Faz todo sentido o seu questionamento! E no fundo a premissa do projeto parte exatamente desse princípio: a base de tudo continua sendo a boa engenharia tradicional de 50 anos atrás (ADRs, requisitos claros e invariantes de negócio).
Tanto que a pasta .ai-context não tem nada de formato proprietário ou mirabolante: são literalmente arquivos Markdown comuns (decisions/DEC-001.md, requirements.md, glossary.md) que qualquer humano lê, revisa e edita direto no VS Code.
A questão é que programar no dia a dia com IAs trouxe duas fricções práticas novas que a engenharia clássica não precisava resolver antes:
O limite e o custo da janela de contexto: se você jogar a documentação inteira do projeto num chat toda vez que for codar, você queima 20k ou 30k tokens à toa e a IA sofre com perda de atenção no meio do texto.
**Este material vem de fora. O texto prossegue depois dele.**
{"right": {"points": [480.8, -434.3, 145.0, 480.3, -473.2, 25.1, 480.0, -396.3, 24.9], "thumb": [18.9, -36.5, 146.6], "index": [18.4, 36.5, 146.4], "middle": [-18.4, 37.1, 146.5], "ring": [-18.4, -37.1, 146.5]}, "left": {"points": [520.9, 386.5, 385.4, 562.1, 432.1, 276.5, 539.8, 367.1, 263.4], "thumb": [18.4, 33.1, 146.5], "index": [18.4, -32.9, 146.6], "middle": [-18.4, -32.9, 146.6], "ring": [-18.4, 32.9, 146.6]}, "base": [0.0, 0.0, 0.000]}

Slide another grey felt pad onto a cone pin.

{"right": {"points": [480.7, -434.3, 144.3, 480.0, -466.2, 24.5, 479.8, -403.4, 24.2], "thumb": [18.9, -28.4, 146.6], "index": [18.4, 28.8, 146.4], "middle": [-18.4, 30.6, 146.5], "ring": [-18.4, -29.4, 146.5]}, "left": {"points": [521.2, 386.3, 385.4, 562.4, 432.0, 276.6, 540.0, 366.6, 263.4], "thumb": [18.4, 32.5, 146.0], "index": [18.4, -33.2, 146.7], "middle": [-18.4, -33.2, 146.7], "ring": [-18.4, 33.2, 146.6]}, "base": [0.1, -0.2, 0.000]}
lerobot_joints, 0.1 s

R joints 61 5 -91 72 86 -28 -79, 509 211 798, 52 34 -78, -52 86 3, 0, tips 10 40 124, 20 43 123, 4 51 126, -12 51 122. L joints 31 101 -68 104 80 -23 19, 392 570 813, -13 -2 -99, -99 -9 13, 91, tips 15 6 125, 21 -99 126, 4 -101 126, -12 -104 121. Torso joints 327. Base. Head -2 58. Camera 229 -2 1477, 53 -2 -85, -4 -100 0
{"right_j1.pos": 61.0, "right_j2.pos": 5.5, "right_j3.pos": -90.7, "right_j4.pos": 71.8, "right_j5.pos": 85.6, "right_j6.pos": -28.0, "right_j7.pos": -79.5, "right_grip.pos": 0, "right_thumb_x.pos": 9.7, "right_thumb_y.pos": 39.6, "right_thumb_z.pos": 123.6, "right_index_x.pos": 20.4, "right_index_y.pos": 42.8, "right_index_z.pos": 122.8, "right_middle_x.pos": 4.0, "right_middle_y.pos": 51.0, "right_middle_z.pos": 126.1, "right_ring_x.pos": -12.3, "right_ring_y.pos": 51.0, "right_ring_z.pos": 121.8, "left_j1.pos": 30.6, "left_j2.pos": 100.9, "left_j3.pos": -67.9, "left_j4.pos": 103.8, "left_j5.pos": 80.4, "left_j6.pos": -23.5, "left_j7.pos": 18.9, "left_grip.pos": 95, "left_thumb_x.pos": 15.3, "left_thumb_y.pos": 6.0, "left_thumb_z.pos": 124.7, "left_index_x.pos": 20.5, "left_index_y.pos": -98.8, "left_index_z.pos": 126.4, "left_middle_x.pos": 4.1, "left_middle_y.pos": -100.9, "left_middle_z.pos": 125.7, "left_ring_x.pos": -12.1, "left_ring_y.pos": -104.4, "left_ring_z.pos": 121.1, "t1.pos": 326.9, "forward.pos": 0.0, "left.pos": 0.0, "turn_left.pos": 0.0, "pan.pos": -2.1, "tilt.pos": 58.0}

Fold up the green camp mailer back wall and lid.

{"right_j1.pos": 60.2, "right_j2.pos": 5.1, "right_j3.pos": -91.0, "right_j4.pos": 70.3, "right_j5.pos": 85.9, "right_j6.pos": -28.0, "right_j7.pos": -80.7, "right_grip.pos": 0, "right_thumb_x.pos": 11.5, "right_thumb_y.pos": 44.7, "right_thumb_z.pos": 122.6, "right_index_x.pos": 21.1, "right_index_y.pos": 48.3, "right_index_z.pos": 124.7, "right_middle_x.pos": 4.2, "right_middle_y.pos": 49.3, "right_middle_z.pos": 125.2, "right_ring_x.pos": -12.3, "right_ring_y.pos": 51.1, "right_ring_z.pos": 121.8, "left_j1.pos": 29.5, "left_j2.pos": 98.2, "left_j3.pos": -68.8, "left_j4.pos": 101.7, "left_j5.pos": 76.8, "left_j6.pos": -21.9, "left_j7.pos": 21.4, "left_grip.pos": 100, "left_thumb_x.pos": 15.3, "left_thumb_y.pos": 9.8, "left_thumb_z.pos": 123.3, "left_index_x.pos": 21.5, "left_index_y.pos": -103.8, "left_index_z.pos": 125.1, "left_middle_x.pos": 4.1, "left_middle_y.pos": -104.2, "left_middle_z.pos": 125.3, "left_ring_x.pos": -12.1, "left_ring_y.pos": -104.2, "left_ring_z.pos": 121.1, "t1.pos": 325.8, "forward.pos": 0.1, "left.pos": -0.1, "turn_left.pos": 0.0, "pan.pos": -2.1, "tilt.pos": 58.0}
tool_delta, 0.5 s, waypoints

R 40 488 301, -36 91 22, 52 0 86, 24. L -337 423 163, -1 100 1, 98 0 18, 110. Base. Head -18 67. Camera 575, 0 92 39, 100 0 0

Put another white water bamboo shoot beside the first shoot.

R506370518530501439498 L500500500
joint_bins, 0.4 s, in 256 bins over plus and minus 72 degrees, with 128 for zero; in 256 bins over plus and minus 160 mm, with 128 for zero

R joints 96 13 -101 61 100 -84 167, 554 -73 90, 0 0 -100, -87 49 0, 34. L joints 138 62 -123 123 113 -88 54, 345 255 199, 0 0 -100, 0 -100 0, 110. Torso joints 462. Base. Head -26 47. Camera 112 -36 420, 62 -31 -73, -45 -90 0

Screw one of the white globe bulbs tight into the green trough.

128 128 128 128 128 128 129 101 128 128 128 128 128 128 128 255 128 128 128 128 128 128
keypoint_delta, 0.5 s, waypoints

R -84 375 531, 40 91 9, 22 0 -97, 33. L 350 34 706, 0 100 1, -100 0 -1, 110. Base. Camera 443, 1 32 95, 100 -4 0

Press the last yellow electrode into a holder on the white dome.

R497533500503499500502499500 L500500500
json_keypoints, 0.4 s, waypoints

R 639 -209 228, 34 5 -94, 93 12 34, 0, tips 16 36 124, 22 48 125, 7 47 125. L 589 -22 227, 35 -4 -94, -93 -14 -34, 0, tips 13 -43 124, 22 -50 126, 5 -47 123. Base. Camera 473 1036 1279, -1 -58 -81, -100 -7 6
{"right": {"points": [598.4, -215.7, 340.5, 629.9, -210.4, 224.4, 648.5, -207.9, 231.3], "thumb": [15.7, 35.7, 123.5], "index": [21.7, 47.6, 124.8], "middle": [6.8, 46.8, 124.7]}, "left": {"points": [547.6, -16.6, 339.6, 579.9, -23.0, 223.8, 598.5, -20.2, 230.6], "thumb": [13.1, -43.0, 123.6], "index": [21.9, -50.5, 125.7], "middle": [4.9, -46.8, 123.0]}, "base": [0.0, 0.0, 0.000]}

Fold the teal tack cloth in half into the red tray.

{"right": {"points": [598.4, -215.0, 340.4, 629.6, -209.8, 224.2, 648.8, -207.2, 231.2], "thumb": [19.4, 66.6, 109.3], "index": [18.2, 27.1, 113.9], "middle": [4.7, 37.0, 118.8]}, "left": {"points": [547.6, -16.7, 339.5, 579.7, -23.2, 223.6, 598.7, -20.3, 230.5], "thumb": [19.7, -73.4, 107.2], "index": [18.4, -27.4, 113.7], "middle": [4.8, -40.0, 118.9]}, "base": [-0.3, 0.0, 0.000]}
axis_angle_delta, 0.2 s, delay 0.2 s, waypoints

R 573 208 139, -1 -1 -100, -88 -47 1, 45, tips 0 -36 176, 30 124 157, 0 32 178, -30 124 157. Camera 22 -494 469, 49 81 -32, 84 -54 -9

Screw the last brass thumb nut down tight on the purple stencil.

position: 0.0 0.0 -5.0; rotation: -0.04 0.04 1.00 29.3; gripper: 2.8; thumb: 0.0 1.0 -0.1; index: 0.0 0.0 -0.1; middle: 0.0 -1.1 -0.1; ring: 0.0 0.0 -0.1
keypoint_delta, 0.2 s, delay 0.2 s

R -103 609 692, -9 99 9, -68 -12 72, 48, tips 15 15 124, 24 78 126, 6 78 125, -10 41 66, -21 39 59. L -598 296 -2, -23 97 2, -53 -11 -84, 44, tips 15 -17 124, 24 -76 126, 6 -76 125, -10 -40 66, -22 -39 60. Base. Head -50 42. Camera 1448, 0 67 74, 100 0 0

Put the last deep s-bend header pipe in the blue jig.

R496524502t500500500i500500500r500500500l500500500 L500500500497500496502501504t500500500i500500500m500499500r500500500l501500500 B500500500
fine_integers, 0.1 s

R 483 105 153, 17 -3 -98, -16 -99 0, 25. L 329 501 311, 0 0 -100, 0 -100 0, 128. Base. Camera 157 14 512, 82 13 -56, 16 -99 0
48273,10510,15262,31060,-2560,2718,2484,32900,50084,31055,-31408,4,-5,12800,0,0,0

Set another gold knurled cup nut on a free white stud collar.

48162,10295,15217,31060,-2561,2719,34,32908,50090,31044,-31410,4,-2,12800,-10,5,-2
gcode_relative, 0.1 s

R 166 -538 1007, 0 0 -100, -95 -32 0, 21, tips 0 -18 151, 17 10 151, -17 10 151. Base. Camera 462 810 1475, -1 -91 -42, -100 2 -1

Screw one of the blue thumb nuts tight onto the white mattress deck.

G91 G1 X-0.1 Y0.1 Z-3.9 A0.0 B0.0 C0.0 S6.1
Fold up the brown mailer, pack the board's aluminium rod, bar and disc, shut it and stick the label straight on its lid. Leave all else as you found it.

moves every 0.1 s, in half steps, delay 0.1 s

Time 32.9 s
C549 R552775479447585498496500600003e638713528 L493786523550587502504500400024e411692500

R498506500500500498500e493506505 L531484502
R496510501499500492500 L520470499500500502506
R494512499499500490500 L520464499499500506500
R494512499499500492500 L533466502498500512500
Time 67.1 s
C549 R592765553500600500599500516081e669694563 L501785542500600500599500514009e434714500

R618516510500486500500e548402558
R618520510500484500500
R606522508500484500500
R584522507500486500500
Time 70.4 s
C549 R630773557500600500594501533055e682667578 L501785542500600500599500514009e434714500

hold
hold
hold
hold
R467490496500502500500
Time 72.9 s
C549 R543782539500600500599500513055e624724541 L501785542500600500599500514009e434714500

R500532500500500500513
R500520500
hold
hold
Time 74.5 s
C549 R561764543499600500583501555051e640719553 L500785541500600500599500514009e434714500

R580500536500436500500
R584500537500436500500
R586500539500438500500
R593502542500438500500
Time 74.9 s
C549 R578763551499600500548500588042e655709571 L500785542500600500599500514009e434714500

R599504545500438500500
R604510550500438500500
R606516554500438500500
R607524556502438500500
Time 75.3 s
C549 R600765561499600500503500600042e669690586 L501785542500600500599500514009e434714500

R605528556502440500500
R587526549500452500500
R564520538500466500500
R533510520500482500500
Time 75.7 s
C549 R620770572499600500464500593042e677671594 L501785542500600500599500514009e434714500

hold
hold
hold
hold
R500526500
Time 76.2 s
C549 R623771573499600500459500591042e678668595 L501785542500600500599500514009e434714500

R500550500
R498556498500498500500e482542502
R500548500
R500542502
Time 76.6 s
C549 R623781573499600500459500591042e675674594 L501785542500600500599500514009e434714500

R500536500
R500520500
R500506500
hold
A CLI só existe para inspecionar o repositório e montar um pacote enxuto com apenas o que está ativo (~400 tokens) para a sessão atual.
A fricção de manter a documentação viva: no ritmo acelerado de codar com IA, quase ninguém para a cada meia hora para criar manualmente um novo arquivo de ADR, checar numeração e formatar markdown. O PactX só automatiza a proposta e a escrita atômica no Git para garantir que o time realmente mantenha essas decisões registradas, em vez de deixar a documentação virar arquivo morto que ninguém atualiza.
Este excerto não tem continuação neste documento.